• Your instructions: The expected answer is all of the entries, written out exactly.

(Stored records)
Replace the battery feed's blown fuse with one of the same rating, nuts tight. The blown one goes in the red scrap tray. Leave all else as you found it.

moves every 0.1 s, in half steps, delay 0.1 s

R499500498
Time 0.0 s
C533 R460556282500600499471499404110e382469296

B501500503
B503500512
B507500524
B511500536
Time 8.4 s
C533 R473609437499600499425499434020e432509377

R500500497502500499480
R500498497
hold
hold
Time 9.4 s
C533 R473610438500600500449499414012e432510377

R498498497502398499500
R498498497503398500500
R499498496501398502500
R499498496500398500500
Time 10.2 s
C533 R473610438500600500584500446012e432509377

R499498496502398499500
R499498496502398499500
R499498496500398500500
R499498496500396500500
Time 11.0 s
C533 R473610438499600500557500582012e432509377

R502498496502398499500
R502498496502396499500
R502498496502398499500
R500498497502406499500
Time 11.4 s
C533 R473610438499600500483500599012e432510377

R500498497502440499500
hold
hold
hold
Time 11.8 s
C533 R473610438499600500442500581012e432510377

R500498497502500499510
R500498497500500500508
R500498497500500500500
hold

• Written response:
Replace the battery feed's blown fuse with one of the same rating, nuts tight. The blown one goes in the red scrap tray. Leave all else as you found it.

moves every 0.1 s, in half steps, delay 0.1 s

R499500498
Time 0.0 s
C533 R460556282500600499471499404110e382469296

B501500503
B503500512
B507500524
B511500536
Time 8.4 s
C533 R473609437499600499425499434020e432509377

R500500497502500499480
R500498497
hold
hold
Time 9.4 s
C533 R473610438500600500449499414012e432510377

R498498497502398499500
R498498497503398500500
R499498496501398502500
R499498496500398500500
Time 10.2 s
C533 R473610438500600500584500446012e432509377

R499498496502398499500
R499498496502398499500
R499498496500398500500
R499498496500396500500
Time 11.0 s
C533 R473610438499600500557500582012e432509377

R502498496502398499500
R502498496502396499500
R502498496502398499500
R500498497502406499500
Time 11.4 s
C533 R473610438499600500483500599012e432510377

R500498497502440499500
hold
hold
hold
Time 11.8 s
C533 R473610438499600500442500581012e432510377

R500498497502500499510
R500498497500500500508
R500498497500500500500
hold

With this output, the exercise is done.